Book I
8. Chapter VIII.
(continued)
The dinner was a somewhat formidable business.
Dining with the van der Luydens was at best no light
matter, and dining there with a Duke who was their
cousin was almost a religious solemnity. It pleased
Archer to think that only an old New Yorker could
perceive the shade of difference (to New York) between
being merely a Duke and being the van der Luydens'
Duke. New York took stray noblemen calmly, and
even (except in the Struthers set) with a certain distrustful
hauteur; but when they presented such credentials
as these they were received with an old-fashioned
cordiality that they would have been greatly mistaken in
ascribing solely to their standing in Debrett. It was for
just such distinctions that the young man cherished his
old New York even while he smiled at it.
The van der Luydens had done their best to emphasise
the importance of the occasion. The du Lac Sevres
and the Trevenna George II plate were out; so was the
van der Luyden "Lowestoft" (East India Company)
and the Dagonet Crown Derby. Mrs. van der Luyden
looked more than ever like a Cabanel, and Mrs. Archer,
in her grandmother's seed-pearls and emeralds, reminded
her son of an Isabey miniature.
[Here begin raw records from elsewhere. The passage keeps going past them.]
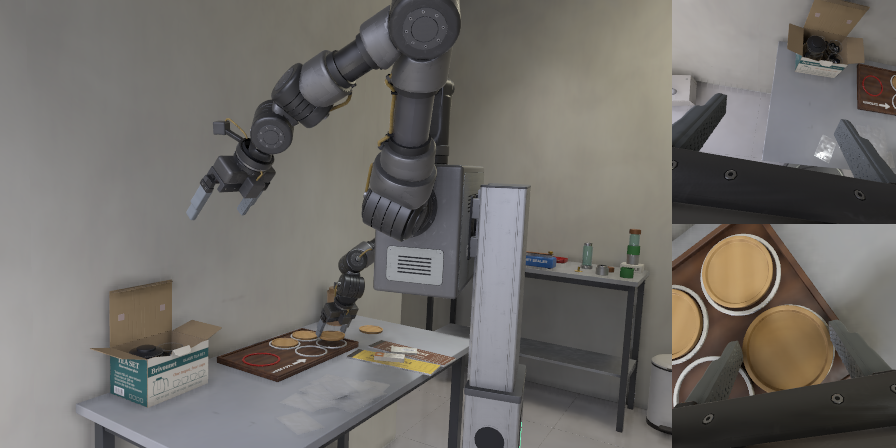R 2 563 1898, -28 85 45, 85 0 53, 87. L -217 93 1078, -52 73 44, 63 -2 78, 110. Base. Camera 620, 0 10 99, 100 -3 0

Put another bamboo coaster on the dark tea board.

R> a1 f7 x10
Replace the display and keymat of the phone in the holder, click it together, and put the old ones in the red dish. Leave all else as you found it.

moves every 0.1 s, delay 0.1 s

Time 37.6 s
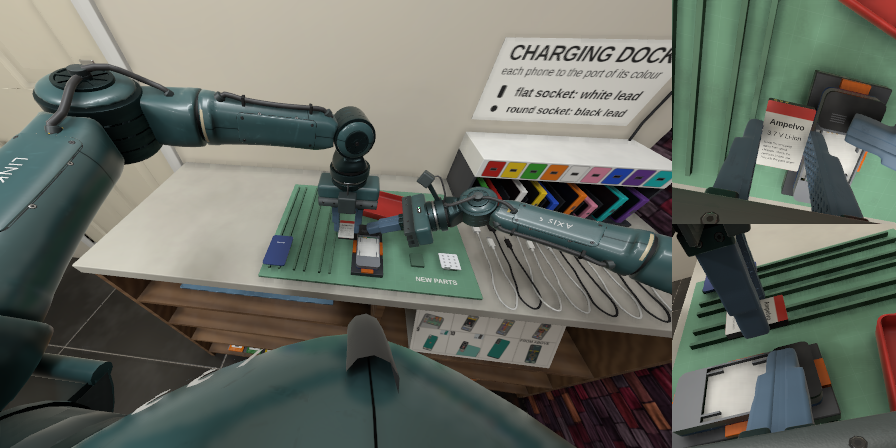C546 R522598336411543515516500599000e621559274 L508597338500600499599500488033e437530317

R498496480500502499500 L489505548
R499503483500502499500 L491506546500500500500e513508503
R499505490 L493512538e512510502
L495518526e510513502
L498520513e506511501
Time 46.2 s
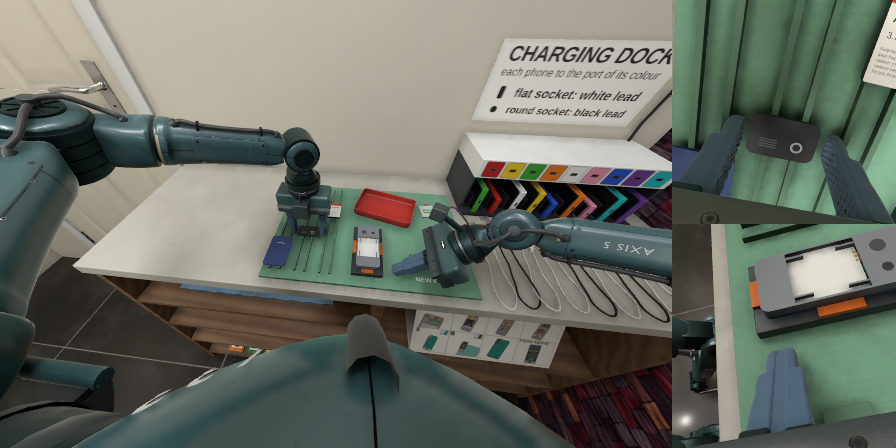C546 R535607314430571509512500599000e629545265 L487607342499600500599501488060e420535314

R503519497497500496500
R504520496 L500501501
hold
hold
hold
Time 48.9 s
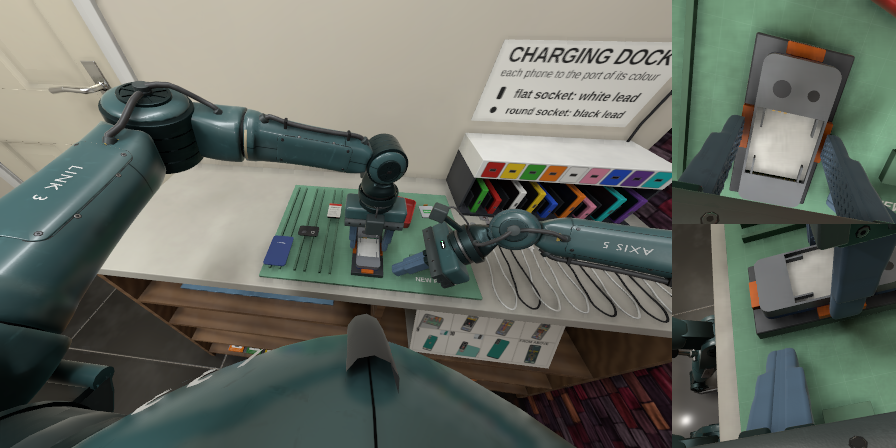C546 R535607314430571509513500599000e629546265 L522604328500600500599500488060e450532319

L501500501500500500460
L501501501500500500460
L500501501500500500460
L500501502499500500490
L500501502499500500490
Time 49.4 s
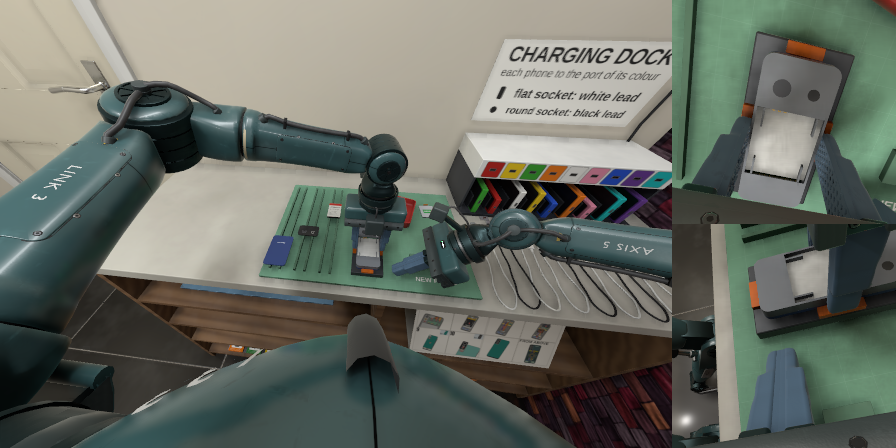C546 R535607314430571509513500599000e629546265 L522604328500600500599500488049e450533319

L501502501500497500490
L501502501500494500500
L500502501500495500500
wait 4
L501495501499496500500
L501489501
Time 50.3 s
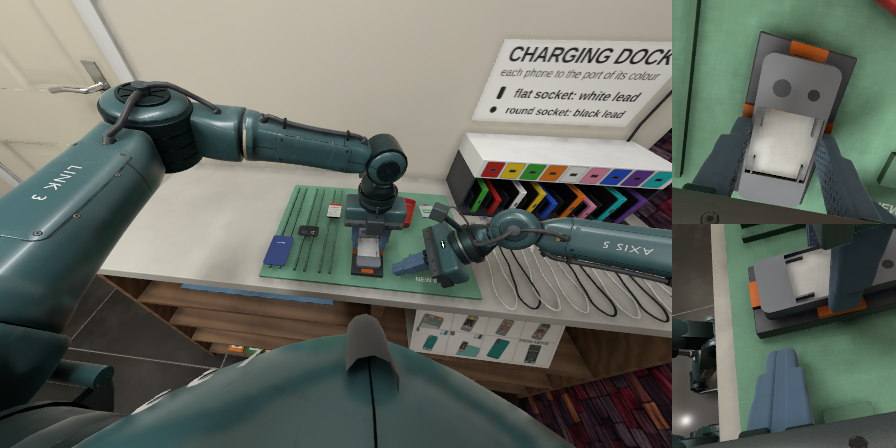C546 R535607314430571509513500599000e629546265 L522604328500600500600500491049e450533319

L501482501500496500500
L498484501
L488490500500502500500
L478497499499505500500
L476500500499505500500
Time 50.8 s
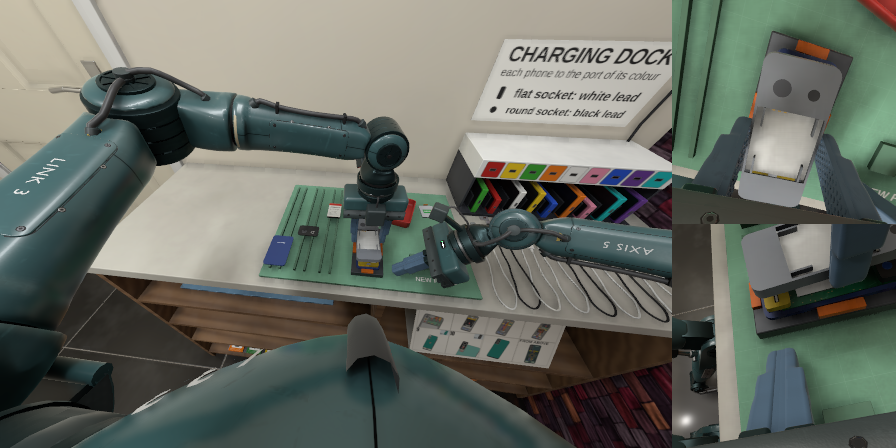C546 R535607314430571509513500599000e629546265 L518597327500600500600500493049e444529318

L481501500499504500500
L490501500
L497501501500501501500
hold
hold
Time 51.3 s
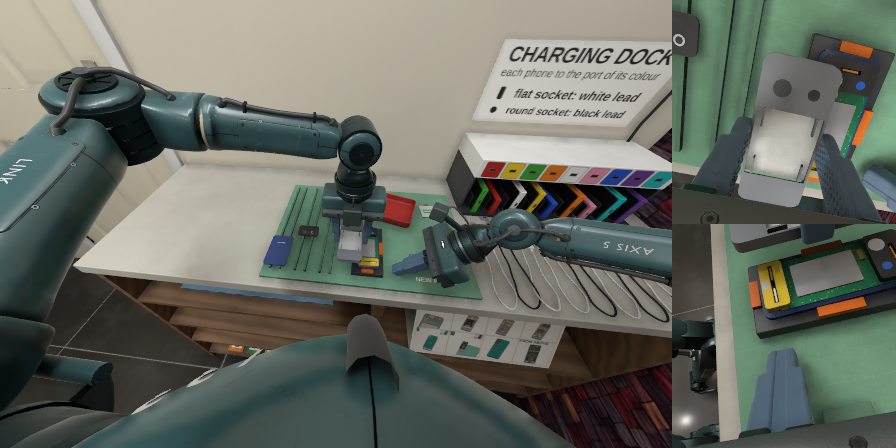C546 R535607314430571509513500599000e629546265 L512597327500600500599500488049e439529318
All the ladies had on
their handsomest jewels, but it was characteristic of the
house and the occasion that these were mostly in rather
heavy old-fashioned settings; and old Miss Lanning,
who had been persuaded to come, actually wore her
mother's cameos and a Spanish blonde shawl.
The Countess Olenska was the only young woman at
the dinner; yet, as Archer scanned the smooth plump
elderly faces between their diamond necklaces and
towering ostrich feathers, they struck him as curiously
immature compared with hers. It frightened him to
think what must have gone to the making of her eyes.
The Duke of St. Austrey, who sat at his hostess's
right, was naturally the chief figure of the evening. But
if the Countess Olenska was less conspicuous than had
been hoped, the Duke was almost invisible. Being a
well-bred man he had not (like another recent ducal
visitor) come to the dinner in a shooting-jacket; but his
evening clothes were so shabby and baggy, and he
wore them with such an air of their being homespun,
that (with his stooping way of sitting, and the vast
beard spreading over his shirt-front) he hardly gave the
appearance of being in dinner attire. He was short,
round-shouldered, sunburnt, with a thick nose, small
eyes and a sociable smile; but he seldom spoke, and
when he did it was in such low tones that, despite the
frequent silences of expectation about the table, his
remarks were lost to all but his neighbours.